Secretary Kumar, in a measured yet unmistakably defensive tone, invoked the legacy of the OSM's initial deployment, contending that the system's capacity to eliminate arithmetic miscalculations represents a net improvement over the antiquated manual tallying methods that once afflicted the nation’s most coveted board examinations. Nevertheless, the official narrative conspicuously omits any reference to a systematic quality‑control protocol for the ink density on answer sheets, thereby raising doubts as to whether the Ministry has undertaken a comprehensive risk assessment before reinstating a technology whose efficacy depends upon the flawless execution of peripheral logistical parameters.

The episode arrives amidst a broader tableau of systemic inadequacies, wherein health ministries grapple with vaccine cold‑chain failures, municipal corporations contend with water‑supply disruptions, and educational reforms remain hamstrung by chronic funding shortfalls, collectively illuminating a pattern of administrative optimism that eclipses operational reality. Such recurrent disjunctions between proclaimed policy aspirations and the material conditions experienced by students, patients, and ordinary citizens underscore the necessity of instituting robust accountability mechanisms that can withstand the inertia of bureaucratic complacency.

If the Ministry of Education indeed aspires to a meritocratic framework wherein every pupil's performance is adjudicated solely on intellectual achievement, then it must reconcile the paradox of deploying a digital marking apparatus that, without rigorous pre‑deployment validation of ancillary components such as ink pigmentation, paradoxically introduces a new vector of inequity capable of nullifying the very fairness it purports to enhance.
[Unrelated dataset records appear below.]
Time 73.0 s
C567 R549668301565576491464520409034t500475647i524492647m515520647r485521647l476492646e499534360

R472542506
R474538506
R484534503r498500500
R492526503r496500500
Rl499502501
Moreover, the reliance upon an ad‑hoc manual re‑evaluation of thirteen thousand compromised answer books, conducted by overstretched examiners operating under tight deadlines, raises substantive concerns about the procedural integrity of the entire examination ecosystem, especially when no independent audit or citizen‑led oversight entity has been summoned to verify the accuracy of the eventual corrected results. Consequently, the public is left to question whether the Ministry's assurances of timely resolution merely constitute a rhetorical placation designed to preserve institutional reputation, or whether they reflect a genuine commitment to remedial action grounded in transparent, evidence‑based practices that can be scrutinised by an informed citizenry.

Should the legislative framework governing national examinations be amended to mandate pre‑emptive third‑party certification of all technological components, including ink density standards, thereby imposing a statutory duty upon the Ministry to demonstrate compliance before any digital system is deployed? Might the Supreme Court, invoking its constitutional mandate to uphold the right to education as a fundamental right, consider directing an inter‑departmental inquiry into the systematic failures that permitted a known procedural flaw to jeopardise the academic futures of thousands of students across disparate socio‑economic strata? Would the establishment of an autonomous National Examination Oversight Commission, endowed with powers to audit, recommend remedial measures, and enforce penalties for non‑compliance, constitute a viable solution to curtail recurrent administrative negligence and restore public confidence in the integrity of the nation’s pivotal assessment mechanisms? Finally, can the central and state governments, acknowledging the interdependence of educational outcomes with public health, civic infrastructure, and socioeconomic equity, commit to a coordinated policy agenda that integrates robust funding, transparent monitoring, and citizen participation to ensure that future examinations are conducted without the spectre of technical missteps that have hitherto undermined the promise of equal opportunity?